Tahmina Watson is an immigration attorney and startup visa advocate.

A clandestine crackdown on a program big companies use to bring international talent to the U.S. is underway, according to Seattle immigration attorney Tahmina Watson. It has to do with the H-1B visa, which helps employers hire foreign-born workers for high-skilled, high-paid jobs.

“In the last two months there’s been a seismic shift in how visas are being approved,” she said during an event at Remitly’s Seattle office Wednesday. The company convened members of the tech community and advocates for a discussion on immigration reform, tied to broader protests and events across the country.

Watson said that there “will likely be about 40 percent denials in this year’s H-1B cap and that’s going to have a big shape in how next year’s visa activities happen.”

“Businesses are going to be impacted quite drastically and if it’s not apparent yet, it will be apparent next year,” she said.

Watson represents corporate clients that use the H-1B and she is the author of The Startup Visa: Key to Job Growth and Economic Prosperity in America. She has been witnessing the decline in H-1B approvals first hand — and she’s not the only one.

Immigration attorney Lola Zakharova. (Photo by Cass Redstone)

Lola Zakharova, another Seattle immigration attorney who works with corporate clients, told GeekWire “the USCIS started challenging H-1Bs which would have no problem being approved in the past.”

She said the immigration agency is rejecting more applications, claiming that they are not really “specialty occupations” or the wage level is not commensurate with the complexity of the role.

In April, President Donald Trump issued an executive order titled “Buy American, Hire American,” asking the Departments of Labor, Justice, Homeland Security and State to suggest policies to reduce fraud and abuse of the H-1B visa. Zakharova says the spike in H-1B rejections is tied to this executive order.

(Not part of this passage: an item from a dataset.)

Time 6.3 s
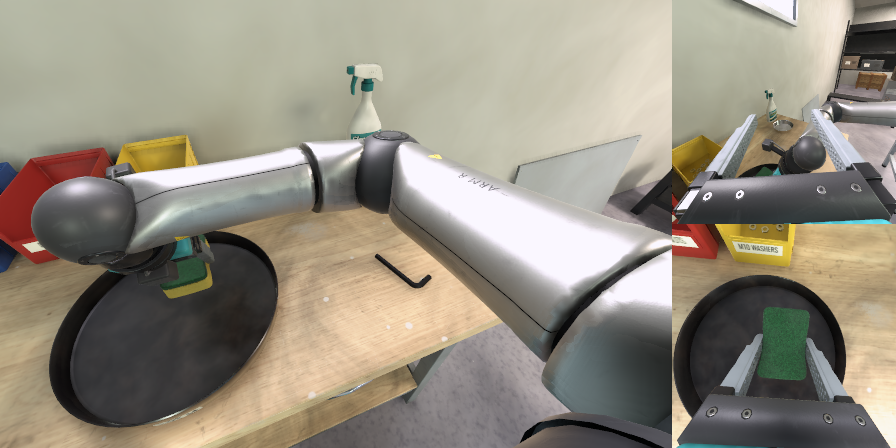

“The challenges are equally frustrating for employees and employers who are anxious about the uncertainty of the outcome,” she said. “The employees fear having to leave the country and lives they have built in the U.S., and employers losing their valuable talent which may stall projects and contracts. This is not a healthy environment.”

But not everyone in the tech community is so bearish on the executive order. Many have called for reforms to curb abuse of the H-1B by so-called “outsourcing firms,” companies that flood the program’s lottery system with as many applications as possible to win a high percentage of visas and then contract workers’ services out to other companies

Microsoft CEO Satya Nadella said he welcomed reforms to the program in an interview after Trump issued the executive order.

“I think the H-1B review is … a good thing because I think every country should look at their immigration policy and in this case, it’s about American competitiveness,” he said. “Ultimately, it’s about high-skill labor and a review that says there is the right use of [the H-1B] and misuses of it and we promote more the right uses of it, all the better for American competitiveness. At least at Microsoft, when we think about H-1B, it’s mostly about high-skilled labor that allows us, an American company, to be globally competitive.”